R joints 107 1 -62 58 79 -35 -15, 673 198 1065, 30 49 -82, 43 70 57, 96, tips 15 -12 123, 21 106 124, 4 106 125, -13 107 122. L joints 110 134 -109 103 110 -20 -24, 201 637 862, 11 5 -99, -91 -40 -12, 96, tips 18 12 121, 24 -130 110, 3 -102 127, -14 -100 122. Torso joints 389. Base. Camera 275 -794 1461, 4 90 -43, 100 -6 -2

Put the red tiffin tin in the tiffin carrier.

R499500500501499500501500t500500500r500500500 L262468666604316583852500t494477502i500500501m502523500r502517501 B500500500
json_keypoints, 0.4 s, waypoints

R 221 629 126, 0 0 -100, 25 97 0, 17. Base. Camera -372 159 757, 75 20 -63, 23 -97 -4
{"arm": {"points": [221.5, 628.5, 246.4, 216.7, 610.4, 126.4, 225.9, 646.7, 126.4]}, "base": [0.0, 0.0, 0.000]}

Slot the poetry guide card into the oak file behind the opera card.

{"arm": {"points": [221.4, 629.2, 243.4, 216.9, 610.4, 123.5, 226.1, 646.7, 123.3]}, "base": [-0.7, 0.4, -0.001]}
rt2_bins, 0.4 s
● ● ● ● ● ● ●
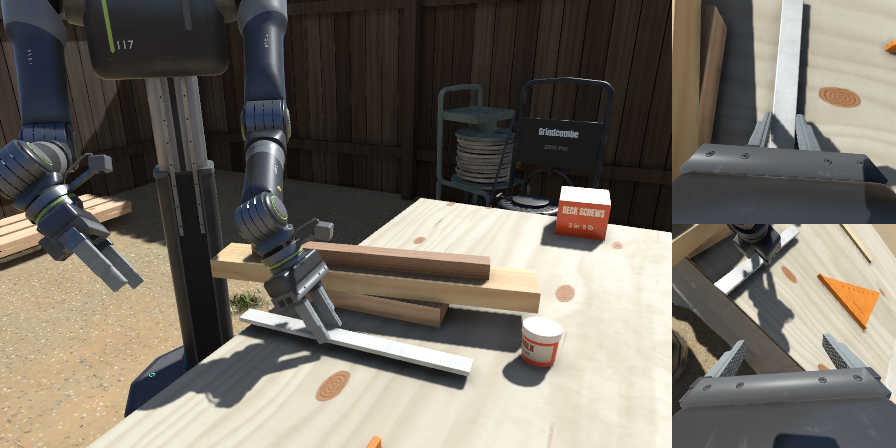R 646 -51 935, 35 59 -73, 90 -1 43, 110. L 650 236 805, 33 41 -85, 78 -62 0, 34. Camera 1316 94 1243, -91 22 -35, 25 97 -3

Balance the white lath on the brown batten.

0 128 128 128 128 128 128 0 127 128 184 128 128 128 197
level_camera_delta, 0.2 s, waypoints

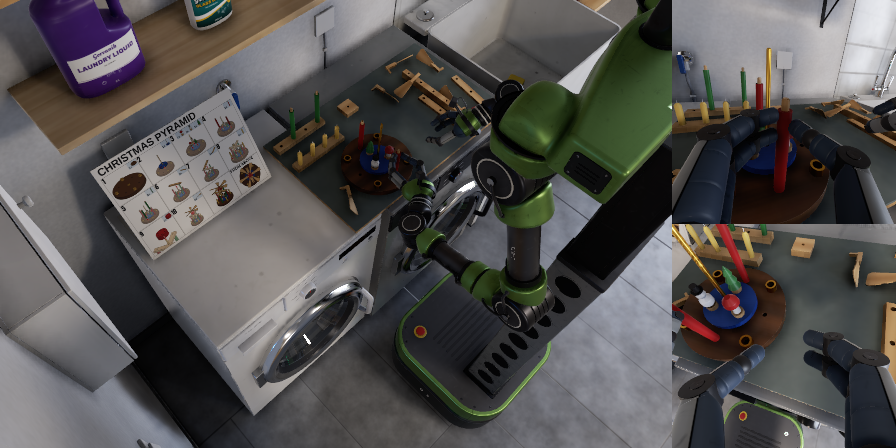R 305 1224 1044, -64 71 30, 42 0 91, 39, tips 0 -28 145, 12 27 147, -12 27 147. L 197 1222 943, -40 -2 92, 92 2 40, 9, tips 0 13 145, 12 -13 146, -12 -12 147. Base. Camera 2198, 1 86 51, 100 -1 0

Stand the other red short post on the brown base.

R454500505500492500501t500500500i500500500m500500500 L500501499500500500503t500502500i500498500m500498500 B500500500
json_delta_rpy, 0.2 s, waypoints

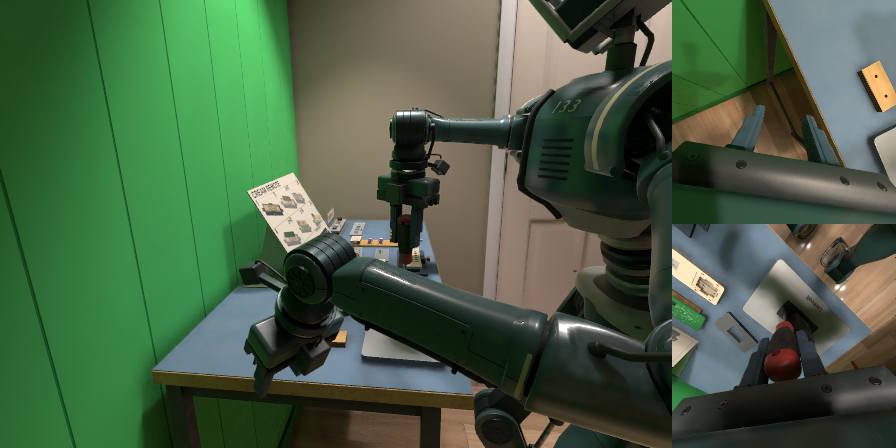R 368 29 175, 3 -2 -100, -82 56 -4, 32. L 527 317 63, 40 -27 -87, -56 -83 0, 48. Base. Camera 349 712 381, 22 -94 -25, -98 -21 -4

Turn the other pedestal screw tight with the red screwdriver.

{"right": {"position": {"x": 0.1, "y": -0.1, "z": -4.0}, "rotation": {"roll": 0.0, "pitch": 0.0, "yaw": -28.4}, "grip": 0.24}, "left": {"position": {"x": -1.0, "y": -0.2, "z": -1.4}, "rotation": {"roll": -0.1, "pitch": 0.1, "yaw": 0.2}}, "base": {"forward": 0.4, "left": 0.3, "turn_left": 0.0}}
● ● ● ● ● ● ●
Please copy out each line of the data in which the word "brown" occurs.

Balance the white lath on the brown batten.
Stand the other red short post on the brown base.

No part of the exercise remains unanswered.